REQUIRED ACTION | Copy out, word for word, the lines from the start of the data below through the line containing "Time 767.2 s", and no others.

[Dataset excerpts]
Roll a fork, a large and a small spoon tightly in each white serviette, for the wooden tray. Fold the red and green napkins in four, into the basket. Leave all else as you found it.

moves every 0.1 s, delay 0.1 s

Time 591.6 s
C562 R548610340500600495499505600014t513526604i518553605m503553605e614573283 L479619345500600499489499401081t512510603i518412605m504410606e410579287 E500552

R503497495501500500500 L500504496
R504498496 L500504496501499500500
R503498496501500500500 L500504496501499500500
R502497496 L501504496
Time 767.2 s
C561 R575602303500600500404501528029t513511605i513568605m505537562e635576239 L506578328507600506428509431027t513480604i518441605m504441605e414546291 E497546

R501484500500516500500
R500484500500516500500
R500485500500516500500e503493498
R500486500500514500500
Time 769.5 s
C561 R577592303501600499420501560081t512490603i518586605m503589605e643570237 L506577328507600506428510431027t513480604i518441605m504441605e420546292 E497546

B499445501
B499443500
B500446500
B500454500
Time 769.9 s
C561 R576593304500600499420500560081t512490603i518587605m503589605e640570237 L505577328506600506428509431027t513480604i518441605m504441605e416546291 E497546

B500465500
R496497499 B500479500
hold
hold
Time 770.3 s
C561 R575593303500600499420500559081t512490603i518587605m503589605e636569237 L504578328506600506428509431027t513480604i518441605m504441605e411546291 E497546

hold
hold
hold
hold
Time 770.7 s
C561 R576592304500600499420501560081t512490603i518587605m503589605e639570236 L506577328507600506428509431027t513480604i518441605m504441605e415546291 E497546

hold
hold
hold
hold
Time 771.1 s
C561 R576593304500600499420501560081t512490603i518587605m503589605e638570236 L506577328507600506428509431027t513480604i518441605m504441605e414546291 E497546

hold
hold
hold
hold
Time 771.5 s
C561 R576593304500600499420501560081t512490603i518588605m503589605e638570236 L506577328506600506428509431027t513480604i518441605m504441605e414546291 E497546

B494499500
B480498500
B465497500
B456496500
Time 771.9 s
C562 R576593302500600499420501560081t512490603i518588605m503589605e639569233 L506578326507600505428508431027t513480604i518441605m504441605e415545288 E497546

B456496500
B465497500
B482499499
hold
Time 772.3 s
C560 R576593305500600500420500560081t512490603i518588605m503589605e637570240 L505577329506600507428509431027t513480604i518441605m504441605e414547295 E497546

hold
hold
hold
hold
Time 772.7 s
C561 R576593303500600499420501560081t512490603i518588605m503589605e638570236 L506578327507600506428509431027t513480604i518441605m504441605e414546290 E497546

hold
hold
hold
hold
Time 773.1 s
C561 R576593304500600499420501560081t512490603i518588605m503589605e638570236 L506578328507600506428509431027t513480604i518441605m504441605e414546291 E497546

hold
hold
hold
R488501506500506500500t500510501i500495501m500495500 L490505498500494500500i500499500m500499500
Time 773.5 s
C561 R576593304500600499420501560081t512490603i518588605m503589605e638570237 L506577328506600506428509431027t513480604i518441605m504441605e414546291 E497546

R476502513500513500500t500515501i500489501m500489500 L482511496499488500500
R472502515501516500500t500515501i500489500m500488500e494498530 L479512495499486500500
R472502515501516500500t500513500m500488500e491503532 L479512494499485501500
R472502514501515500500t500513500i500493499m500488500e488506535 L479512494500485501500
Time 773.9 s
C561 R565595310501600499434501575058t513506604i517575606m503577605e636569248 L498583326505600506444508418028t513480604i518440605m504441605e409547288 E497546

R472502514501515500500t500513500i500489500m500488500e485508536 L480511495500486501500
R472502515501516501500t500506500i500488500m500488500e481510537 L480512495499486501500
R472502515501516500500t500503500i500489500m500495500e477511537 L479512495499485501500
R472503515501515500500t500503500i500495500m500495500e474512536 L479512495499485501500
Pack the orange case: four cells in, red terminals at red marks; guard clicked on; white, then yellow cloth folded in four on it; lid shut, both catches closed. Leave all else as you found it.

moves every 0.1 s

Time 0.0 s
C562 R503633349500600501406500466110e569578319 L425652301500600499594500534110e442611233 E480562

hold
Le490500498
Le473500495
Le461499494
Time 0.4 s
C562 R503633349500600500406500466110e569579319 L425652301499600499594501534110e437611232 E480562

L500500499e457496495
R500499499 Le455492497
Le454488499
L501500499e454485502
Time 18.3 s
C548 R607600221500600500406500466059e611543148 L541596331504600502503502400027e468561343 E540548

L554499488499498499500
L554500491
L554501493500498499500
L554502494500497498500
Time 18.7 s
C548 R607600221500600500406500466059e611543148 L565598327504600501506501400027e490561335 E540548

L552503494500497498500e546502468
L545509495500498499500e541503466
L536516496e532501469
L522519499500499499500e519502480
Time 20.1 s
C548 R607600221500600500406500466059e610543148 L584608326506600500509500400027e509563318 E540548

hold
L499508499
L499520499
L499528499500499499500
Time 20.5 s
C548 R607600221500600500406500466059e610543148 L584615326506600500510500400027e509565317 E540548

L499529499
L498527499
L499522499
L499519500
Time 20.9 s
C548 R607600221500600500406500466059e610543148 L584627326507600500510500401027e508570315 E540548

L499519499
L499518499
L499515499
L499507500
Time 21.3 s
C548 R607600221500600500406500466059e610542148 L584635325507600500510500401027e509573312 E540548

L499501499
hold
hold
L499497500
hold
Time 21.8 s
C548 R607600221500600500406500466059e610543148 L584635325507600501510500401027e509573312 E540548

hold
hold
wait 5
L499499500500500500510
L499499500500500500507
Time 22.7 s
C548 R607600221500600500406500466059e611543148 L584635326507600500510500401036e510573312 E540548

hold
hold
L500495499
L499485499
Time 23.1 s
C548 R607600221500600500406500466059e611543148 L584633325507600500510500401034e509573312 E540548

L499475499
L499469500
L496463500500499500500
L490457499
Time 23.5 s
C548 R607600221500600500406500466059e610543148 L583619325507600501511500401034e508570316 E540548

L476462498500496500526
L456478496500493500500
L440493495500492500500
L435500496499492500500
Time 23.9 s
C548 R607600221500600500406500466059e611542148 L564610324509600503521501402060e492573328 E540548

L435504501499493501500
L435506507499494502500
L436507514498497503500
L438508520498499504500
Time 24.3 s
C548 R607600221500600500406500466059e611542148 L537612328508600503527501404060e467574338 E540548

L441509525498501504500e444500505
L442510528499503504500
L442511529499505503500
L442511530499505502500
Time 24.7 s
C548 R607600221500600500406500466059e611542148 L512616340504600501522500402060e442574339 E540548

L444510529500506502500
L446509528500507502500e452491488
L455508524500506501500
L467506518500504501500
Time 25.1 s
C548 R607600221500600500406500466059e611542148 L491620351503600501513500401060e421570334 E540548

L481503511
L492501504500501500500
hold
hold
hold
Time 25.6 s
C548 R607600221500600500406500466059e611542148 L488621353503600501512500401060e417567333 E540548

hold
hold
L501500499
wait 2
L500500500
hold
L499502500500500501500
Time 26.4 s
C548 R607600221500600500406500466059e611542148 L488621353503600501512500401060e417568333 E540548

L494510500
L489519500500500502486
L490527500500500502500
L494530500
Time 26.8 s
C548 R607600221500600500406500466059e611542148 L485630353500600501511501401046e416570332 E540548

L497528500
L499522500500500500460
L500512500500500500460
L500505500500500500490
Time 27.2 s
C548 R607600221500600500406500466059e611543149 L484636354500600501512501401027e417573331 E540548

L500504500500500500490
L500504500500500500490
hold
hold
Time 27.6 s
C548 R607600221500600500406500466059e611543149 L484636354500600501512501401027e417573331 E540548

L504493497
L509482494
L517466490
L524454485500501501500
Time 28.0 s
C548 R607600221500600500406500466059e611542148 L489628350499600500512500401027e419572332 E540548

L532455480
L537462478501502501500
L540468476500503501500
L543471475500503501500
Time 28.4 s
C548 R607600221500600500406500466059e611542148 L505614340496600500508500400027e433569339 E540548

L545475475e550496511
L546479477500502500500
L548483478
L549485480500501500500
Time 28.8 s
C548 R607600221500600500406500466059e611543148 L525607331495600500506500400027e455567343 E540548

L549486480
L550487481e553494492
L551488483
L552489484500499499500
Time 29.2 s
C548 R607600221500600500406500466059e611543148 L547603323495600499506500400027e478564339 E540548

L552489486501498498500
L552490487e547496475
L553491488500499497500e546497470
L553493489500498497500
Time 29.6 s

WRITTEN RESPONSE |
Roll a fork, a large and a small spoon tightly in each white serviette, for the wooden tray. Fold the red and green napkins in four, into the basket. Leave all else as you found it.

moves every 0.1 s, delay 0.1 s

Time 591.6 s
C562 R548610340500600495499505600014t513526604i518553605m503553605e614573283 L479619345500600499489499401081t512510603i518412605m504410606e410579287 E500552

R503497495501500500500 L500504496
R504498496 L500504496501499500500
R503498496501500500500 L500504496501499500500
R502497496 L501504496
Time 767.2 s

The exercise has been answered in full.